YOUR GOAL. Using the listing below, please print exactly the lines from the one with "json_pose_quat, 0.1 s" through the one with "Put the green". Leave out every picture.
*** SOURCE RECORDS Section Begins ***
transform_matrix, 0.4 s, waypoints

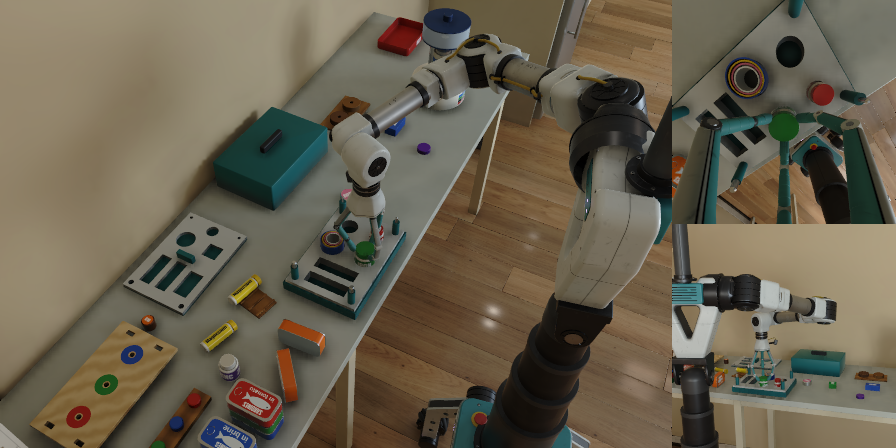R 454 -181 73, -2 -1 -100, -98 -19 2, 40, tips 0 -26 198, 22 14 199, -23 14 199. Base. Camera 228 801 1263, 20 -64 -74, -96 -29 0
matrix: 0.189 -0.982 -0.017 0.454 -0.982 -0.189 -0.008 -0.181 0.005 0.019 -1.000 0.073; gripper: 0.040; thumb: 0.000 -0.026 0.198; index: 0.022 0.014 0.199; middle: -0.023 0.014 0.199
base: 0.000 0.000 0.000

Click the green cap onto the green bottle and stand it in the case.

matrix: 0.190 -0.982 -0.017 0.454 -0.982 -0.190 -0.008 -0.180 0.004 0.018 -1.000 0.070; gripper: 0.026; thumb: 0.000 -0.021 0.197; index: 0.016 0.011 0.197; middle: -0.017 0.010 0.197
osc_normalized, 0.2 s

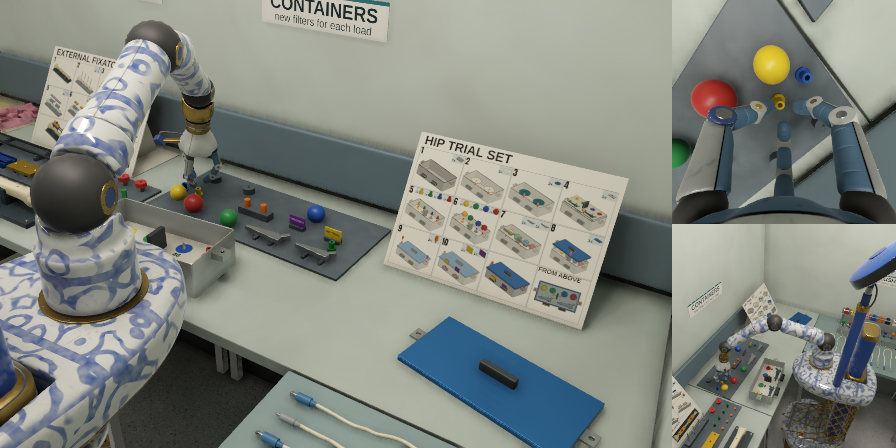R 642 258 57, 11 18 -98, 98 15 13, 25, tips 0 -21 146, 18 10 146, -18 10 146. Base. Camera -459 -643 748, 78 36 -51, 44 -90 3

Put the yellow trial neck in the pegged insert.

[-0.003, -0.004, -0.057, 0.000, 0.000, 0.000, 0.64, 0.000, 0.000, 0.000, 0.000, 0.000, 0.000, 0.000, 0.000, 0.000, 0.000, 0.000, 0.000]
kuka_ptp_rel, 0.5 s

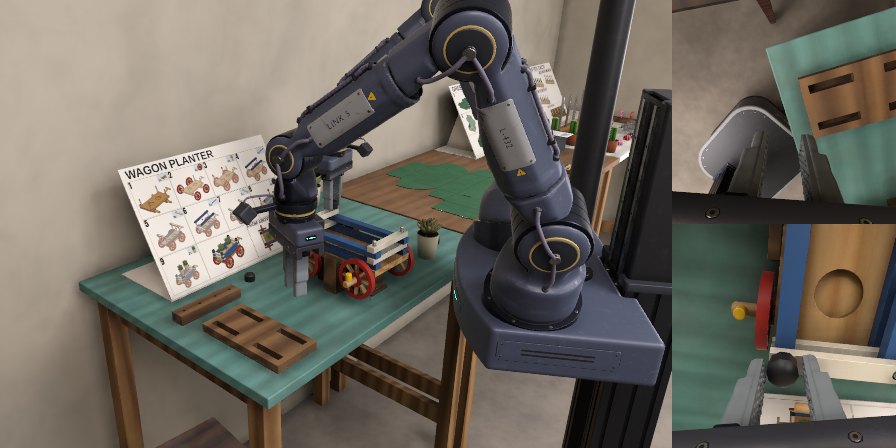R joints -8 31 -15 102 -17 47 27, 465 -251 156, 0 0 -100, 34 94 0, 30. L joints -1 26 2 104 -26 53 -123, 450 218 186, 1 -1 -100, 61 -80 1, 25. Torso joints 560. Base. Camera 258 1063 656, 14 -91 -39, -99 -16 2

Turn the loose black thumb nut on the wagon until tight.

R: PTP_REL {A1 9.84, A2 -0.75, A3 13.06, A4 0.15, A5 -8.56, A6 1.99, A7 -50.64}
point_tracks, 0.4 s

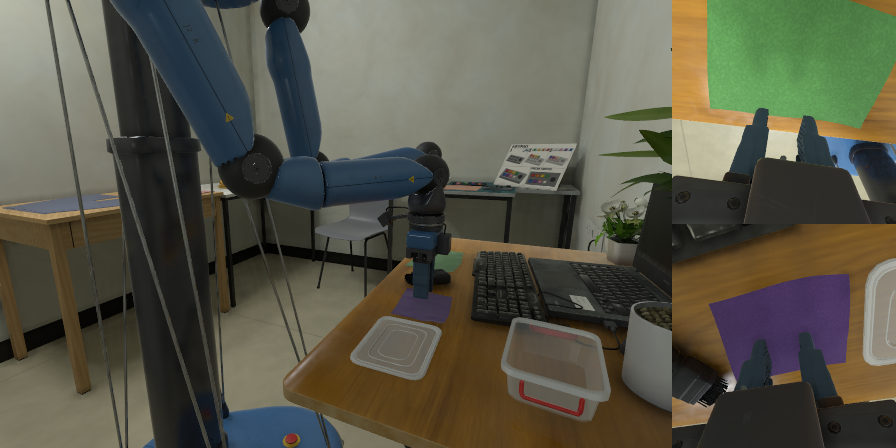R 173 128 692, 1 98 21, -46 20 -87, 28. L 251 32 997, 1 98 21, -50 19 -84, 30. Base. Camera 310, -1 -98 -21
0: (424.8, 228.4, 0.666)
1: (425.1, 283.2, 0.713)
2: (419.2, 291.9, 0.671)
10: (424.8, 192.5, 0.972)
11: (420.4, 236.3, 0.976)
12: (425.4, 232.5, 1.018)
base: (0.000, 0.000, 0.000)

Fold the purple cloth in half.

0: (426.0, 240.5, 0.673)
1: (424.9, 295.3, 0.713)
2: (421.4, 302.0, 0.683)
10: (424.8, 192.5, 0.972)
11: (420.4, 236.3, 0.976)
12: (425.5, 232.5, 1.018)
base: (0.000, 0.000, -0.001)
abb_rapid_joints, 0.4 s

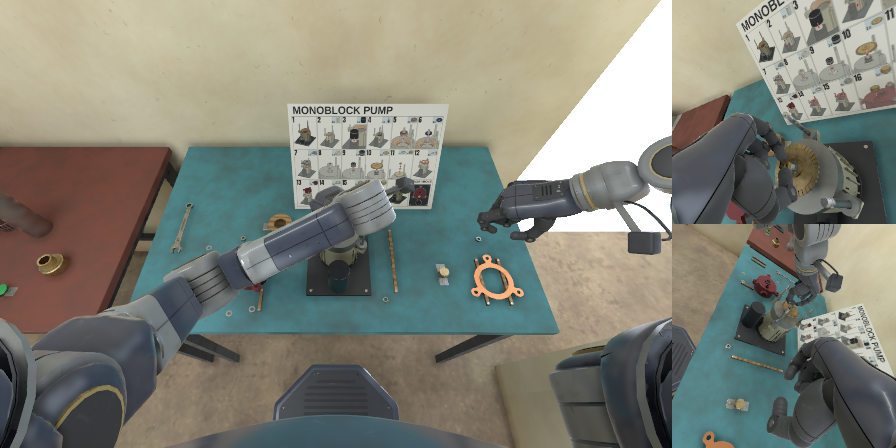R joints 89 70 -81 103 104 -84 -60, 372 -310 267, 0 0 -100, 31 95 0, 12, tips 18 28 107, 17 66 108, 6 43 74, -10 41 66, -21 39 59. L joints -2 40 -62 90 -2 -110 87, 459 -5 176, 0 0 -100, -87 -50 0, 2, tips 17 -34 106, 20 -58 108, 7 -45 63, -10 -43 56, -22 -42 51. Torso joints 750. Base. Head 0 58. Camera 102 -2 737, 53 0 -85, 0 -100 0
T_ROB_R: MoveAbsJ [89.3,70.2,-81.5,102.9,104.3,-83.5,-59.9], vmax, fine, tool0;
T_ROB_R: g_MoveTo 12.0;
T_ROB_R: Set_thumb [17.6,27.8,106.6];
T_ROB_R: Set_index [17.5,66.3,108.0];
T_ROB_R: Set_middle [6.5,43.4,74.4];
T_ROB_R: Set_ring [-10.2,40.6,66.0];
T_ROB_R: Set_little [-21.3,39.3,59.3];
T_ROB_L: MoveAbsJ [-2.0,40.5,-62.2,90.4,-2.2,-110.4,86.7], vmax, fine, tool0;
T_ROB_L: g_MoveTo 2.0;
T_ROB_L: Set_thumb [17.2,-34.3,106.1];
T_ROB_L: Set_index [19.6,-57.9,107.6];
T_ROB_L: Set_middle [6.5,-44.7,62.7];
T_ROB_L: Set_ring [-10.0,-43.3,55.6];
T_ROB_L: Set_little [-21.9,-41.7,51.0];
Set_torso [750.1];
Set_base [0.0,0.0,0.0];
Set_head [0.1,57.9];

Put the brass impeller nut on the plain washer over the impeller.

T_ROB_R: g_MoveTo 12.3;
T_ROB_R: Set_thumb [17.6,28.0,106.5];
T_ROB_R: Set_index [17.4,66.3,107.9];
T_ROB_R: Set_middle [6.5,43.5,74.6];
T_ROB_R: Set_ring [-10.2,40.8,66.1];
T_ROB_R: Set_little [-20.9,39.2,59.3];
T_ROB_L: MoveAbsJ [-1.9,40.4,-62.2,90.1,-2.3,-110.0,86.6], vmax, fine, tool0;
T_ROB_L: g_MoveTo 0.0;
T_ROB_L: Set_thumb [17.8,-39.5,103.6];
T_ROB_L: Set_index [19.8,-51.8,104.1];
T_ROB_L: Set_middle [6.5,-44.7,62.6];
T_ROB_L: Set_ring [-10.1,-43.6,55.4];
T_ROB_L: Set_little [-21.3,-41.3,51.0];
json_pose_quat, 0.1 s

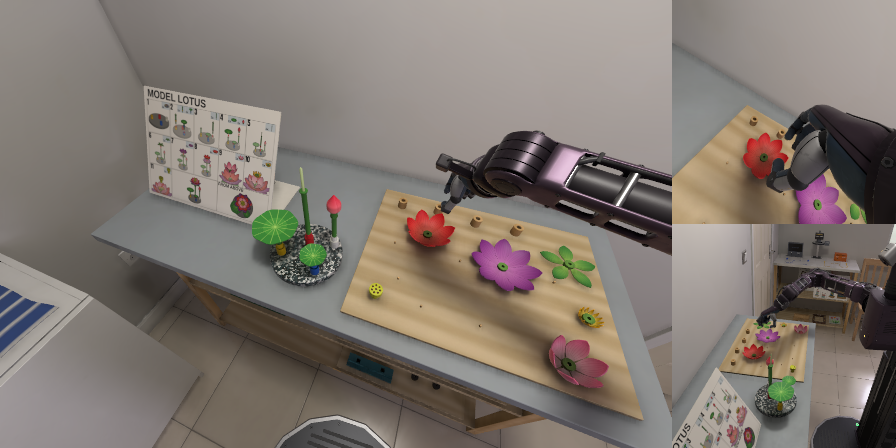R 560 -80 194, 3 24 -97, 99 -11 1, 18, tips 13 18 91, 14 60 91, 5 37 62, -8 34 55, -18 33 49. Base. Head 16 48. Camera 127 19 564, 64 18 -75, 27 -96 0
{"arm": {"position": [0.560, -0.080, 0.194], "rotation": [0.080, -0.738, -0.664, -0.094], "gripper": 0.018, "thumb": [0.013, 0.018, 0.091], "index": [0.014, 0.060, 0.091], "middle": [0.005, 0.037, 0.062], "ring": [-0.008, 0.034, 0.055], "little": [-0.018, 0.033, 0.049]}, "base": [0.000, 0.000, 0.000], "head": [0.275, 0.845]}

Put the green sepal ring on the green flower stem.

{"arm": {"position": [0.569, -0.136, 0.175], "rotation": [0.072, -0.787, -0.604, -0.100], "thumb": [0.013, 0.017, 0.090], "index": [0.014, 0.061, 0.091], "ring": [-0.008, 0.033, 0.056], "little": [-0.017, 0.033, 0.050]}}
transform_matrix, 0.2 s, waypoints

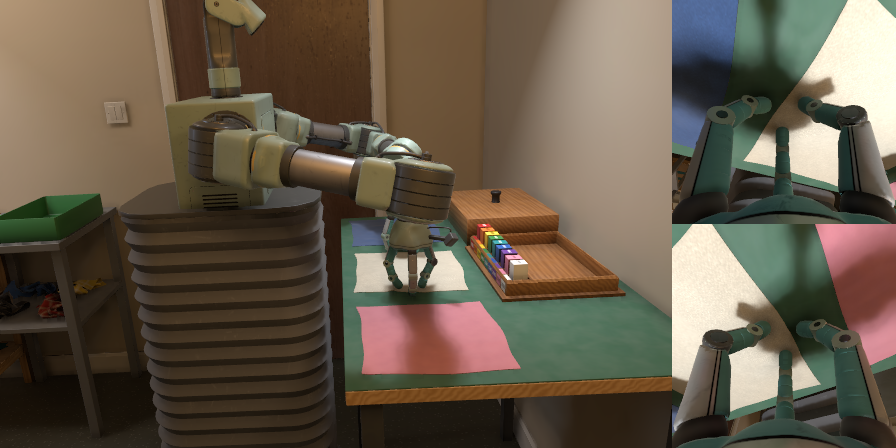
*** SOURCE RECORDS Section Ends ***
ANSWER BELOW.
json_pose_quat, 0.1 s

R 560 -80 194, 3 24 -97, 99 -11 1, 18, tips 13 18 91, 14 60 91, 5 37 62, -8 34 55, -18 33 49. Base. Head 16 48. Camera 127 19 564, 64 18 -75, 27 -96 0
{"arm": {"position": [0.560, -0.080, 0.194], "rotation": [0.080, -0.738, -0.664, -0.094], "gripper": 0.018, "thumb": [0.013, 0.018, 0.091], "index": [0.014, 0.060, 0.091], "middle": [0.005, 0.037, 0.062], "ring": [-0.008, 0.034, 0.055], "little": [-0.018, 0.033, 0.049]}, "base": [0.000, 0.000, 0.000], "head": [0.275, 0.845]}

Put the green sepal ring on the green flower stem.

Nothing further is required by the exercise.